The sustainability of coastal communities and infrastructure in the coming decades to centuries will be impacted by sea-level rise. The marine-based West Antarctic Ice Sheet (WAIS) is currently retreating due to shifting oceanic currents that transport warm waters toward the ice margin, resulting in ice shelf thinning and accelerated mass loss. Modeling results suggest that WAIS variability is sensitive to such oceanic forcing but information about ice-sheet behavior and response from past climatic events in Earth history is needed to better evaluate the variability and feedbacks. An extensive grid of 2-D seismic-reflection surveys are combined with a new transect of boreholes drilled during International Ocean Discovery (IODP) Expedition 374 (January-February 2018) in the Ross Sea.

Two drill sites on the continental shelf, one on the outer shelf, and two sites on the continental slope/rise collectively recovered sediments spanning the early Miocene to latest Quaternary. Facies analysis of the cores allows for reconstruction of ice-sheet-proximal depositional environments (sub/proglacial, glaciomarine, and open-marine), which provides a physical record of ice sheet advances and retreats. This fundamental sedimentology, when integrated with a refined and chronologically constrained seismic stratigraphic framework and core-based paleo-environmental (e.g., ocean temperature) proxy studies, allows for a robust assessment of WAIS stability/instability during past warming events.

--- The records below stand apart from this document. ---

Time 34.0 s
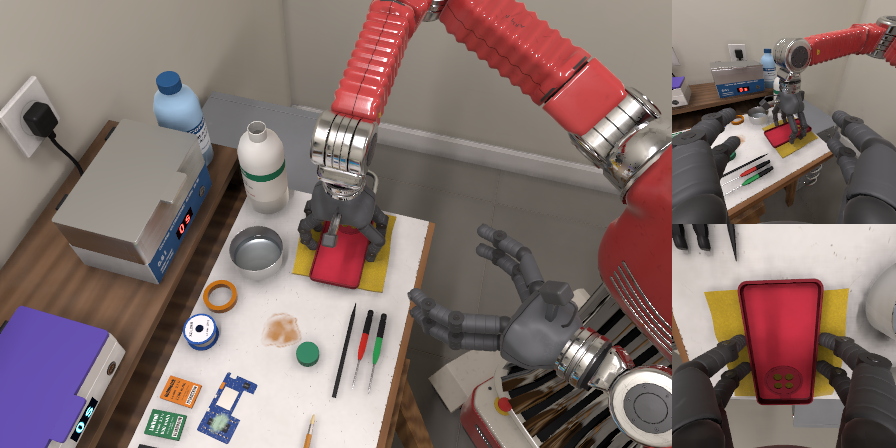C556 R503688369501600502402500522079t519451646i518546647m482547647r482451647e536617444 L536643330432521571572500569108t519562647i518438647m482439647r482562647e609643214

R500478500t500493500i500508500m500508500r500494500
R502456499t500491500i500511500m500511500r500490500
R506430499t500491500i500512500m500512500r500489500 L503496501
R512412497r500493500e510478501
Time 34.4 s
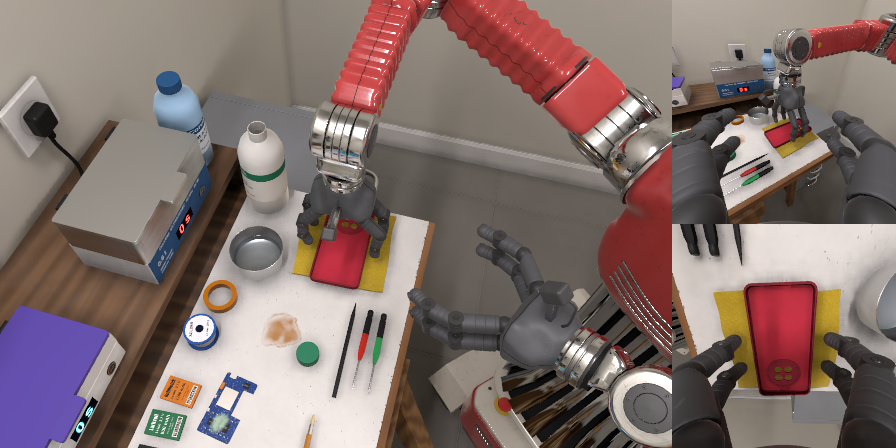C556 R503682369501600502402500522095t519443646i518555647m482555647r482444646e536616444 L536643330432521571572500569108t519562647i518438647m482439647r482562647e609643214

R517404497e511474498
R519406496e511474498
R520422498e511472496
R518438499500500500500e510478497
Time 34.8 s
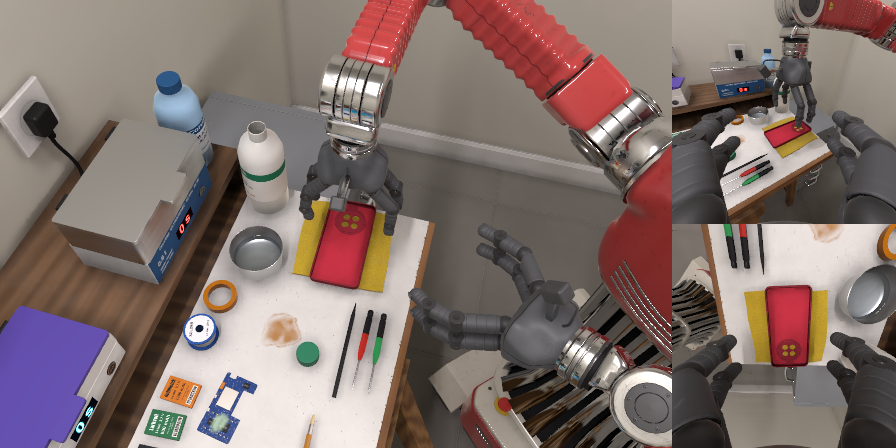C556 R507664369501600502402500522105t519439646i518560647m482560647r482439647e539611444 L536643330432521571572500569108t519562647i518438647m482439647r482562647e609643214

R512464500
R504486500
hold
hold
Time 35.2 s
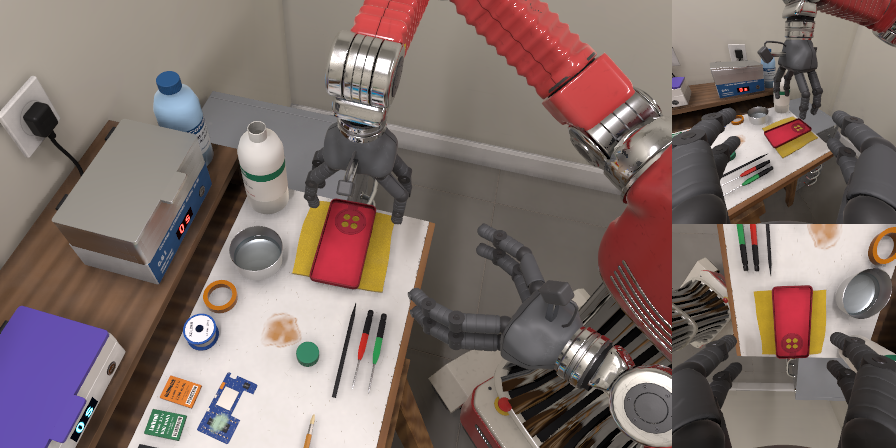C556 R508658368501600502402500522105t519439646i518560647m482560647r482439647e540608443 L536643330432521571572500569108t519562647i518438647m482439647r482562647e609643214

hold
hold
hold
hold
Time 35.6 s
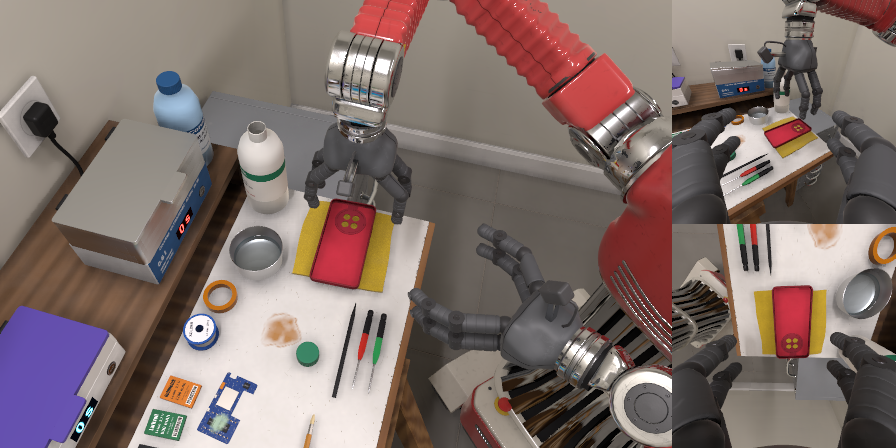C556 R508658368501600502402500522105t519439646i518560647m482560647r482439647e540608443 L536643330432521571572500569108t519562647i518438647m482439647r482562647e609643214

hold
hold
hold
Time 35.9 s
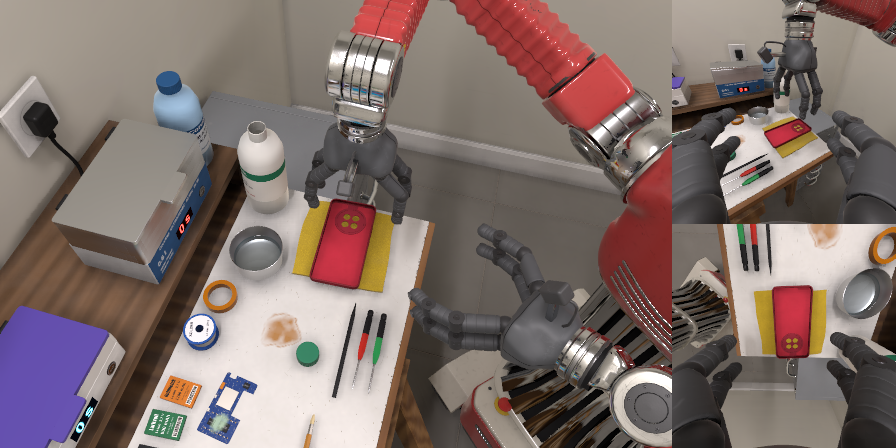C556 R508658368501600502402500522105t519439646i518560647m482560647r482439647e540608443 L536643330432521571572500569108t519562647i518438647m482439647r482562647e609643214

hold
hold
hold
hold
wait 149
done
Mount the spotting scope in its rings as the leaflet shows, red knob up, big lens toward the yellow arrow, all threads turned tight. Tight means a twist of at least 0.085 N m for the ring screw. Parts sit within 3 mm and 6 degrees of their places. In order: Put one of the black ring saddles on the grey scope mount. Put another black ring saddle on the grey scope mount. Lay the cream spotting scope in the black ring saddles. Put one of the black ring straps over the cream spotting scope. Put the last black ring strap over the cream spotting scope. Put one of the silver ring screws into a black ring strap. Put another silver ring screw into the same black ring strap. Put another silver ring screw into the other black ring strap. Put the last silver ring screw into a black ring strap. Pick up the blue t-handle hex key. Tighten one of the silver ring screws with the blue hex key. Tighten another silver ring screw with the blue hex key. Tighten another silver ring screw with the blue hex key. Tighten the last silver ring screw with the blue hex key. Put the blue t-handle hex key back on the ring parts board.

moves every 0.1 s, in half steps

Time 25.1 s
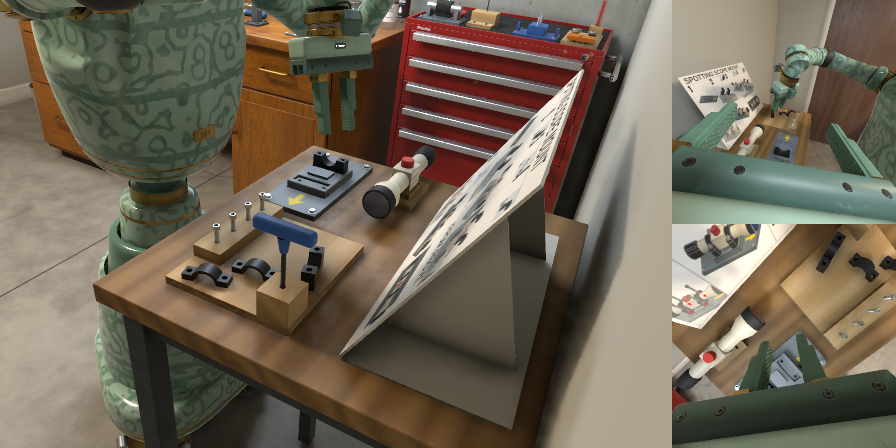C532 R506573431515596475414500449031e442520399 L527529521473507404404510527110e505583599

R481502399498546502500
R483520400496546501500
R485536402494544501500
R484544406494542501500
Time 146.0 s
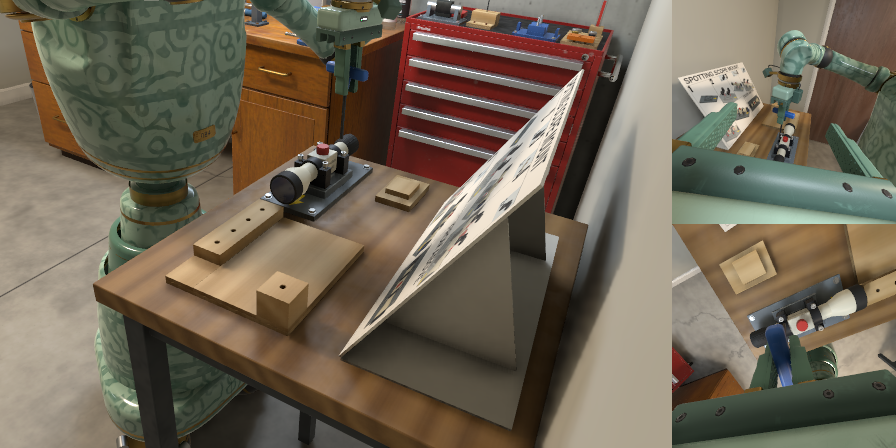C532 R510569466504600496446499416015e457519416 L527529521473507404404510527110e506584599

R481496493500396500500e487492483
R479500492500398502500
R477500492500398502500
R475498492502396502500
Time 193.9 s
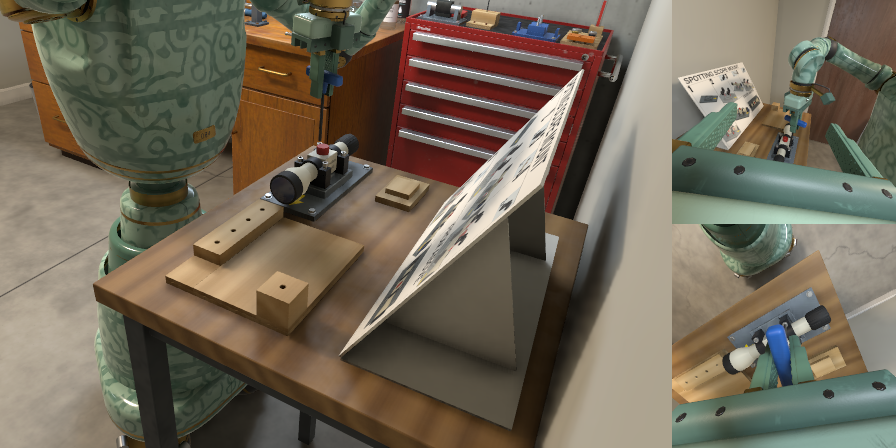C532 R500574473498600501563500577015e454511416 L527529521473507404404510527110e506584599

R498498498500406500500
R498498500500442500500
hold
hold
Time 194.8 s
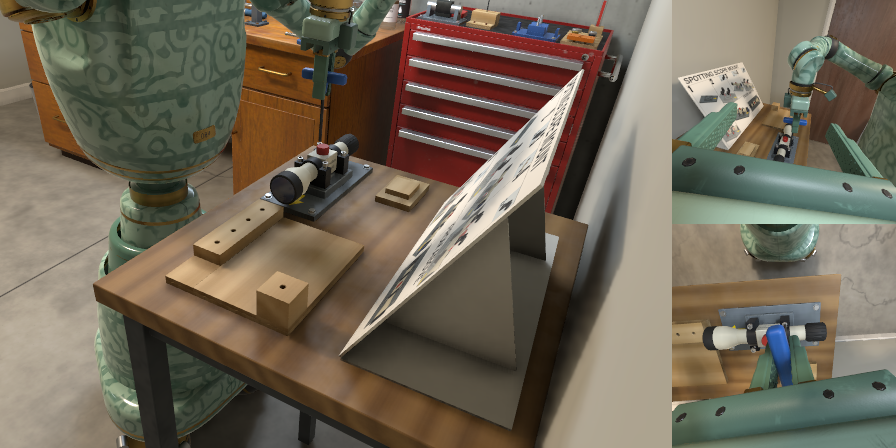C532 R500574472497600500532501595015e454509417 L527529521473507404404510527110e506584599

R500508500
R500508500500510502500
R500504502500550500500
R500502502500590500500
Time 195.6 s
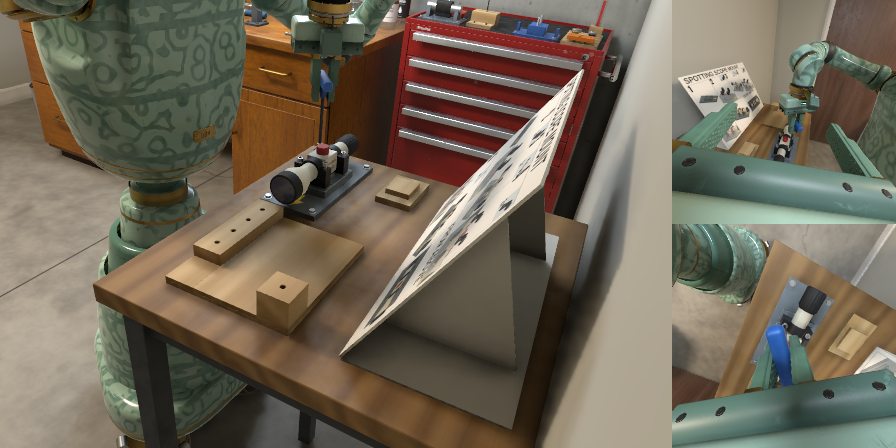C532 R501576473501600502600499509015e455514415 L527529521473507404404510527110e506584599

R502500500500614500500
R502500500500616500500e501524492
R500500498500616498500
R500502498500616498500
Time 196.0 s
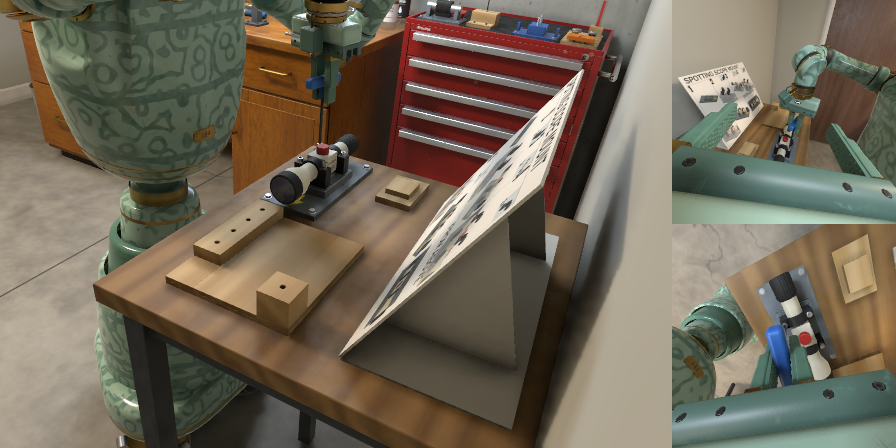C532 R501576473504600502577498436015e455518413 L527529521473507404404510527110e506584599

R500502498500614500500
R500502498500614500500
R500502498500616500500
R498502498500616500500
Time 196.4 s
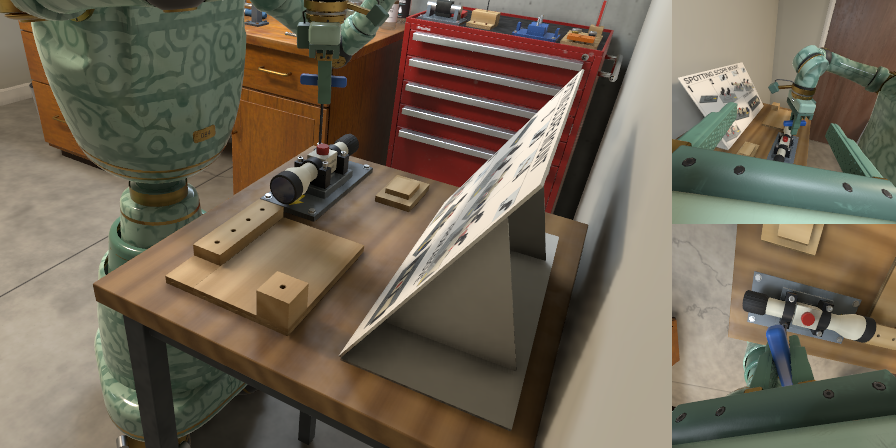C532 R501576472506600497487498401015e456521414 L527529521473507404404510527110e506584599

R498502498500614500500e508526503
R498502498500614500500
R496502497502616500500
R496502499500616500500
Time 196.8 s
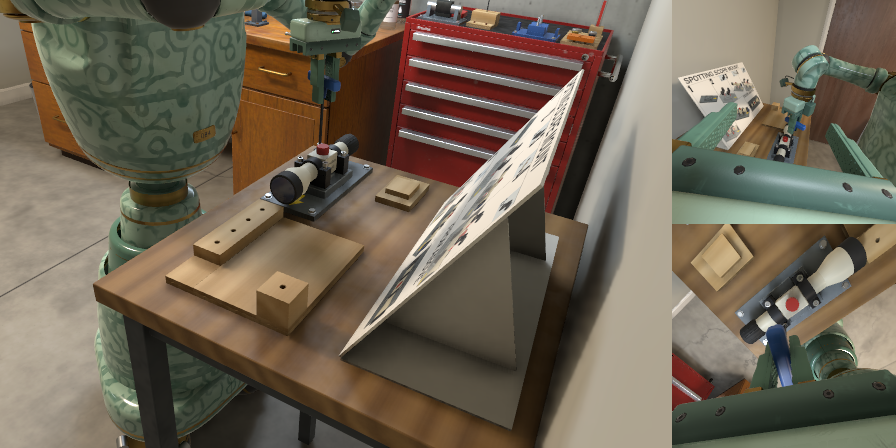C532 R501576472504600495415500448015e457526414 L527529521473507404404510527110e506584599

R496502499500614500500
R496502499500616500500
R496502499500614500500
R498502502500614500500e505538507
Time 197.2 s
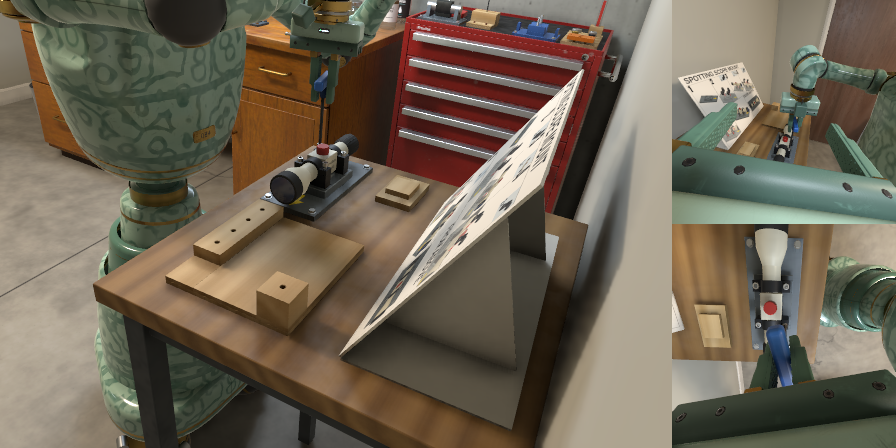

Our preliminary results are presented within the context of an integrated subsurface sedimentary geoscience approach, including seismic characterization, downhole log analysis, sedimentological description of cores, and analysis of physical properties measured on cores and core samples. Thus, tools and approaches that are common in the petroleum industry are being applied to the goal of improving our understanding of how ice sheets respond to environmental change. The role of sedimentary geoscience in documenting and highlighting examples of Earth’s past ‘experiments’ is critical for improving the predictive models that coastal planners and citizens will increasingly rely on to aid risk assessment and decision making.